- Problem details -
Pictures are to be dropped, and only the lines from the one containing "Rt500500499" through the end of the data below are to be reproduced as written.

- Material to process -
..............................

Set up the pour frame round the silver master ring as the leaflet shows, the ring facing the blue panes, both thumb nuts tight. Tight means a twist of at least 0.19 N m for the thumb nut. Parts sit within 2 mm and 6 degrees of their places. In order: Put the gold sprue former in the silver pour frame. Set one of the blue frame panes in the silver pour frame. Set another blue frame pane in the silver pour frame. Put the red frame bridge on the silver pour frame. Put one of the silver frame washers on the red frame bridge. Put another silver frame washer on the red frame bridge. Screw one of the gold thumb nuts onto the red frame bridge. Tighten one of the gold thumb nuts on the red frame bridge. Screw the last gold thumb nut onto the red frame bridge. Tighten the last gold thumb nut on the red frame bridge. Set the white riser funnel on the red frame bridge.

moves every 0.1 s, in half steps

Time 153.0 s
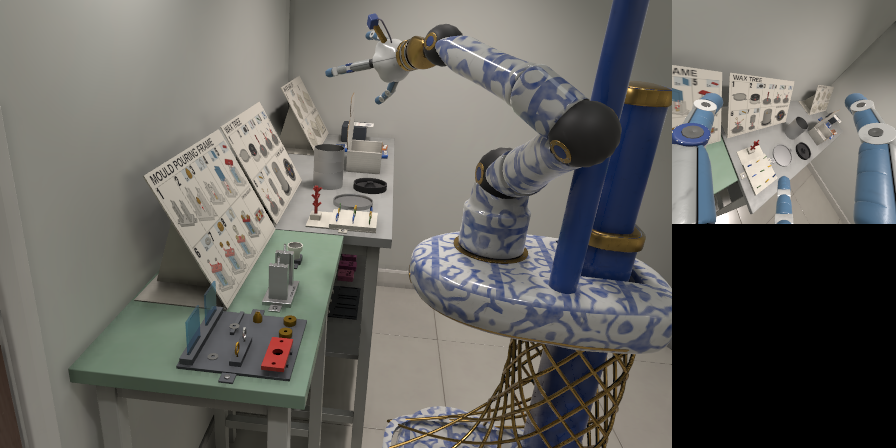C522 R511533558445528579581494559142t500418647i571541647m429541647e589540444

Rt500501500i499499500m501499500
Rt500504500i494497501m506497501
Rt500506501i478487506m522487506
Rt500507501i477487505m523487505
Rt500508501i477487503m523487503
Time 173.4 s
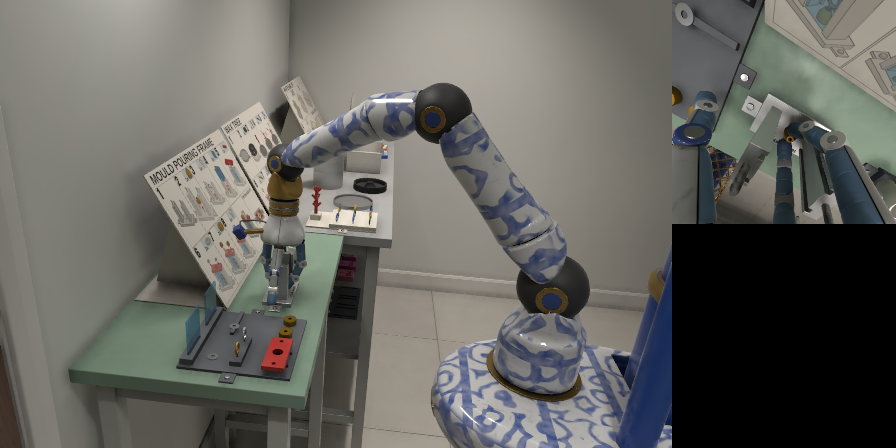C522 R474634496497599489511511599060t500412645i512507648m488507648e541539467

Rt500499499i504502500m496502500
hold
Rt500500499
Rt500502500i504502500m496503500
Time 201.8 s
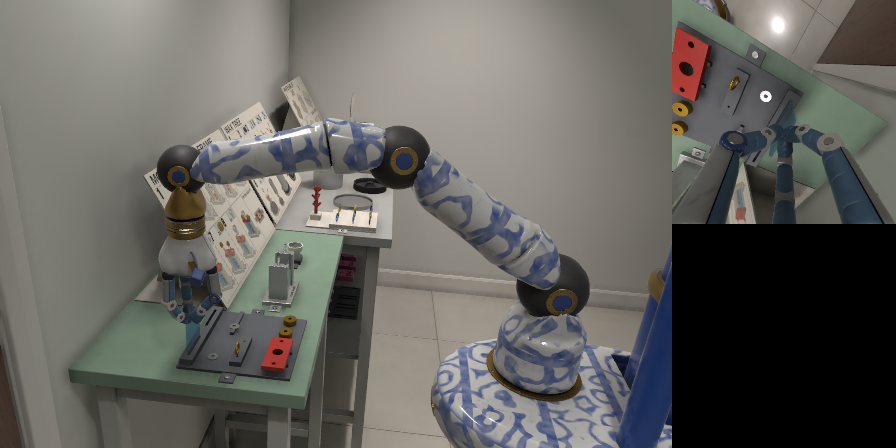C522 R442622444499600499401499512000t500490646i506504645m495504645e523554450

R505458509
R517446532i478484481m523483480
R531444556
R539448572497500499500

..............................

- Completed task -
Rt500500499
Rt500502500i504502500m496503500
Time 201.8 s
C522 R442622444499600499401499512000t500490646i506504645m495504645e523554450

R505458509
R517446532i478484481m523483480
R531444556
R539448572497500499500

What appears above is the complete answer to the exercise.